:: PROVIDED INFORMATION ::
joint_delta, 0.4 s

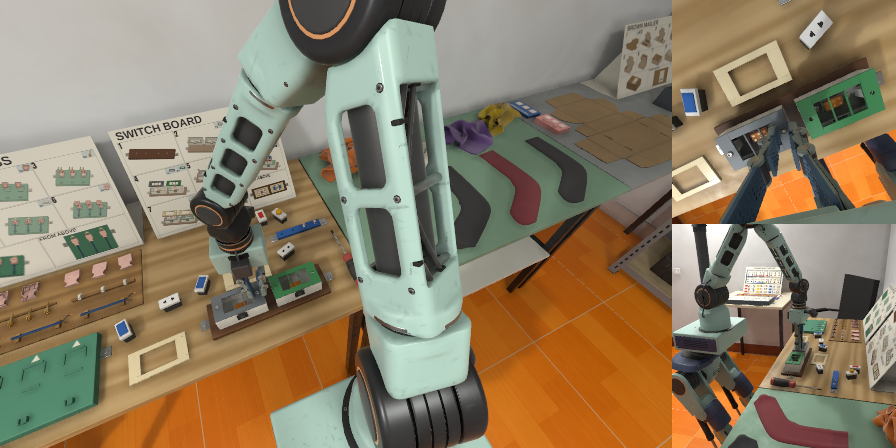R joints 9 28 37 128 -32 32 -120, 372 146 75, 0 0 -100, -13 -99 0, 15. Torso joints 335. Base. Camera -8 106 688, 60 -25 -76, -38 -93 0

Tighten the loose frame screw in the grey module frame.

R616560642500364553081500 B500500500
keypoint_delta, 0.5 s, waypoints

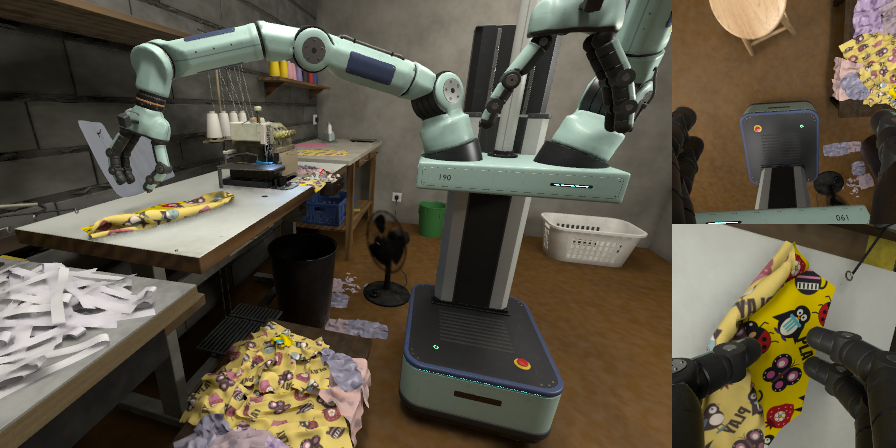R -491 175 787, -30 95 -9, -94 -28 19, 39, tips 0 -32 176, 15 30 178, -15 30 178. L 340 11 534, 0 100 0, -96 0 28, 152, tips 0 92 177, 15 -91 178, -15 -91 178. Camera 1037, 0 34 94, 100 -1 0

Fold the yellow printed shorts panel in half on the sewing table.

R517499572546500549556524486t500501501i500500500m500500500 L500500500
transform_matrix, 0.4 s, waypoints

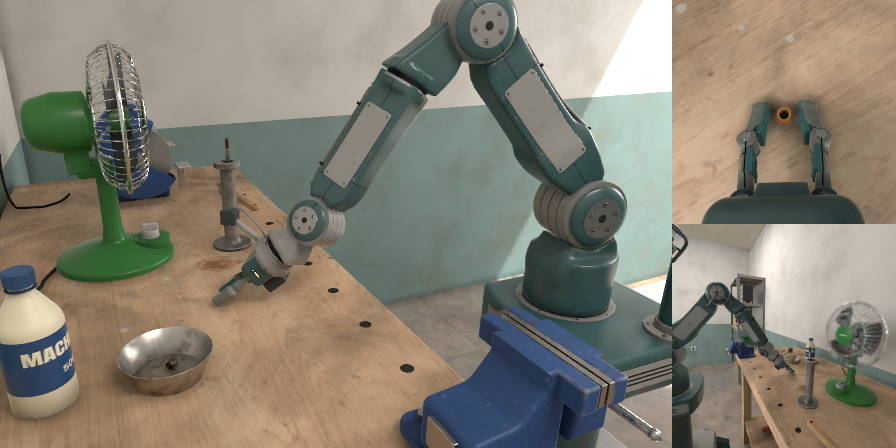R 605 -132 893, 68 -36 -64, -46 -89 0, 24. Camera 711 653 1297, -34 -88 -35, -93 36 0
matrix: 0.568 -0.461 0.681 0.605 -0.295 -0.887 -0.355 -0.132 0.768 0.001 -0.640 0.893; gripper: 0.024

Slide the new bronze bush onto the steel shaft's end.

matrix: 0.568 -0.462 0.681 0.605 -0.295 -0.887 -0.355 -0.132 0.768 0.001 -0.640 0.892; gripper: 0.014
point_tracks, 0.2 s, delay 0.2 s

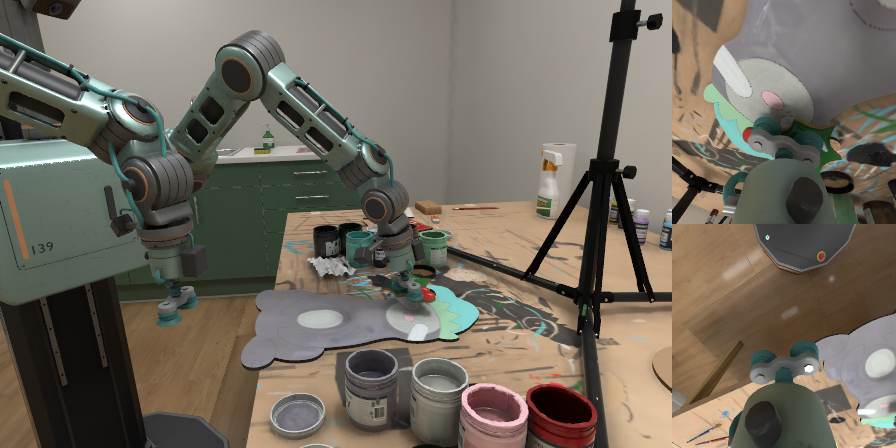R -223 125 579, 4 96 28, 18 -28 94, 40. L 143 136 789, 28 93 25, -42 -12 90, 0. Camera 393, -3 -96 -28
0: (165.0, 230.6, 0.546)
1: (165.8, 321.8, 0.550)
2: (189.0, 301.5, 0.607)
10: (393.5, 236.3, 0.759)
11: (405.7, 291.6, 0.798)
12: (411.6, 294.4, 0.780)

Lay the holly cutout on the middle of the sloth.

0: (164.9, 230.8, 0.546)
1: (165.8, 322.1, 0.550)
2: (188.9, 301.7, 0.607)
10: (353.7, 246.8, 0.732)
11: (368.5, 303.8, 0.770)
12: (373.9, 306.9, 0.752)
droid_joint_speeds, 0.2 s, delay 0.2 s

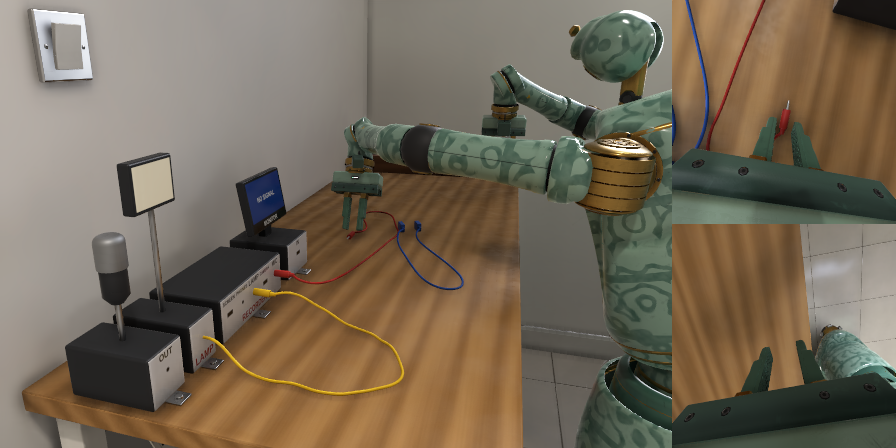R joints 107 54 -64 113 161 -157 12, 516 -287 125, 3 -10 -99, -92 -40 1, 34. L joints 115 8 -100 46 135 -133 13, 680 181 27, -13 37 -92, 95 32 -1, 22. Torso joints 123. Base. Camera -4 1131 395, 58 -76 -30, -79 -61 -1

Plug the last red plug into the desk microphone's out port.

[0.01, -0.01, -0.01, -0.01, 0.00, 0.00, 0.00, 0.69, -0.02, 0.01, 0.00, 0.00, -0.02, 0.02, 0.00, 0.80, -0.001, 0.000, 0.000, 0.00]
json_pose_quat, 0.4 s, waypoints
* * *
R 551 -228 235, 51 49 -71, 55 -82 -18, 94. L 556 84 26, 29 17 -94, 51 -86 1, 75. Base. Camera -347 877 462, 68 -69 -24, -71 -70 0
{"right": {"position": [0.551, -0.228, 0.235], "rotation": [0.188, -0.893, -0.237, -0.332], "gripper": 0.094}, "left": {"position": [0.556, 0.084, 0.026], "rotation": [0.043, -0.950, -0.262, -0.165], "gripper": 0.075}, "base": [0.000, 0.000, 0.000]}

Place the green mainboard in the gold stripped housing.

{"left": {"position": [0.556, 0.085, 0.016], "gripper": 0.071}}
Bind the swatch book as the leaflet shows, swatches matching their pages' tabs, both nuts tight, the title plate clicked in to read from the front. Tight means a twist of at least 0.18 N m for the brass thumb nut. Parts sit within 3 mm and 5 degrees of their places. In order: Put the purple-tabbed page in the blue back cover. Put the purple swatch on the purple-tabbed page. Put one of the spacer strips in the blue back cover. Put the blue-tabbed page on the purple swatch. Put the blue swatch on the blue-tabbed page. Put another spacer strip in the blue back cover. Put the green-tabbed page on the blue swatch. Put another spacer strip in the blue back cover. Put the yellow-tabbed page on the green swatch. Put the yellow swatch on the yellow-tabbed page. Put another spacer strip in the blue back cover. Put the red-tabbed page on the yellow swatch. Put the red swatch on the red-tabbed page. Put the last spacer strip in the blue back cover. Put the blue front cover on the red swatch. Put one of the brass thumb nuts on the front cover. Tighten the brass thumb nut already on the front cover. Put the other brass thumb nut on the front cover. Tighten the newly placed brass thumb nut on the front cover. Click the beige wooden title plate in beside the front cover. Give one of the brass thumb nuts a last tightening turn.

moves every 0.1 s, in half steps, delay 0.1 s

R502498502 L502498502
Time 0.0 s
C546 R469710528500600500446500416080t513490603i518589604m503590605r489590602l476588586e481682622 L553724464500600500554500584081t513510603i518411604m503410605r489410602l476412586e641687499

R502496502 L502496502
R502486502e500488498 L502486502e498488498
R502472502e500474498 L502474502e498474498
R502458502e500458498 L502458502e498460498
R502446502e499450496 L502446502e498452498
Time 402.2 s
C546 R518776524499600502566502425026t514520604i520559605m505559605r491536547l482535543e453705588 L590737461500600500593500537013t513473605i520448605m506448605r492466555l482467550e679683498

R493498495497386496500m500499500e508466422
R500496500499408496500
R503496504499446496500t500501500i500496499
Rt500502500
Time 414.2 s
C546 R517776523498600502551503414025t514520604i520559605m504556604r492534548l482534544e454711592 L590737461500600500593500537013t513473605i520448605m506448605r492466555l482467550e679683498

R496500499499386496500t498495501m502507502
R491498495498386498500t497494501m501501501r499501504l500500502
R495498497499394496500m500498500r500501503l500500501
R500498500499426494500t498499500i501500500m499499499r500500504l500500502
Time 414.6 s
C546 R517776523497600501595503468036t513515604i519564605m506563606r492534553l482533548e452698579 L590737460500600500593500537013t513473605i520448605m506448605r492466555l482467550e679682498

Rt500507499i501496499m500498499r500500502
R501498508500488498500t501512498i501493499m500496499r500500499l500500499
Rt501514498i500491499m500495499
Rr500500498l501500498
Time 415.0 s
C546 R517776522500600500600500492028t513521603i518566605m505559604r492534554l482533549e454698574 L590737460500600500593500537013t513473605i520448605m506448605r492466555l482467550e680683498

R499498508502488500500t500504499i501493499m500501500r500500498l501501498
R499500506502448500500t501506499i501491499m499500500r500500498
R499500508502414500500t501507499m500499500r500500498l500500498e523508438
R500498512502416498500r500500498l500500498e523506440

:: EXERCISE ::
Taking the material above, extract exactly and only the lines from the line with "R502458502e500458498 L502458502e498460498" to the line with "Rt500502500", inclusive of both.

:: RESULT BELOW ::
R502458502e500458498 L502458502e498460498
R502446502e499450496 L502446502e498452498
Time 402.2 s
C546 R518776524499600502566502425026t514520604i520559605m505559605r491536547l482535543e453705588 L590737461500600500593500537013t513473605i520448605m506448605r492466555l482467550e679683498

R493498495497386496500m500499500e508466422
R500496500499408496500
R503496504499446496500t500501500i500496499
Rt500502500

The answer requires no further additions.